Throughout this project I was concerned about the ability of sentiment analysis of Reddit comments to really capture how people felt about a race. First of all, sentiment analysis cannot account for irony or sarcasm, which are very common on Reddit. More importantly, the most beloved Formula 1 races are often the most controversial. For F1 fans, the worst thing a race can be is boring.
Close wheel-to-wheel racing, manoeuvres that test the limits of the rules, and shocking moments all contribute to an exciting race, but may also illicit strong emotions that will end up being coded negative in a sentiment analysis.

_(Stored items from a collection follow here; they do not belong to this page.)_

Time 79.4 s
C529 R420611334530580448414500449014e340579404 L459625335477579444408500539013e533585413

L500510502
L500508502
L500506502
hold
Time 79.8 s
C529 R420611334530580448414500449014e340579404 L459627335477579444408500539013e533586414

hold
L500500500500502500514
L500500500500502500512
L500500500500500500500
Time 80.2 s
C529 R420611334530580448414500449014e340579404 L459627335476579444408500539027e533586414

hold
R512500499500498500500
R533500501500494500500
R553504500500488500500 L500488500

To test whether sentiment analysis was truly a good measure of how people felt about a race, I took data from Racefans.net, which compiled the average score its readership gave each race on a scale of 1 to 10.
race_fans <- data.frame("race" = c("Australian GP", "Bahrain GP",
"Chinese GP", "Azerbaijan GP",
"Spanish GP", "Monaco GP",
"Canadian GP", "French GP",
"Austrian GP", "British GP",
"German GP", "Hungarian GP",
"Belgian GP", "Italian GP",
"Singapore GP", "Russian GP",
"Japanese GP", "Mexican GP",
"United States GP", "Brazilian GP",
"Abu Dhabi GP"),
"race_fans" = c(6.3, 8.5, 4.8, 5.4,
4.6, 6.3, 4.4, 3.5, 8.9,
8.6, 9.4, 4.6, 7.5, 8.2, 6.2, 5.8, 6.9, 6.6, 7,
8.8, 5.6))
sentiment_by_race <- left_join(sentiment_by_race, race_fans, by = c("race" = "race"))
ggplot(sentiment_by_race, aes(x = race_fans, y = sentence_score, label = race)) +
geom_point(color = "violetred3") +
stat_smooth(method = "lm", alpha = 0.2, color = "violet") +
geom_text_repel(size = 3) +
labs(x = "Fan Score on Racefans.net", y = "Sentiment of Comments",
title = "Highly Rated Races Don't Always Produce Positive Comments") +
theme_bw()
The scatterplot shows that there is a slightly positive correlation between the ratings the fans gave the races and the sentiments expressed in Reddit comments. In other words: highly rated races had more positive comments. That being said, the margin of error on the regression line shows that there could easily be no correlation between the two at all.
One key example of how comment sentiment doesn’t necessarily lead to a 1-10 rating is the Brazilian GP. The race was very exciting, but several incidents that ended with several fan-favorite drivers not finishing the race may have provoked negative comments. Nonetheless, the exciting final laps and surprise podium by a midfield team led many to rate the race the second best of the season. This plot just shows that sentiment analysis is not a foolproof tool for divining actual feelings. More broadly, it reflects that the way we value sports is not always in how positive they make us feel. Often the events that are the most polarizing or emotionally intense are the ones we remember as classics.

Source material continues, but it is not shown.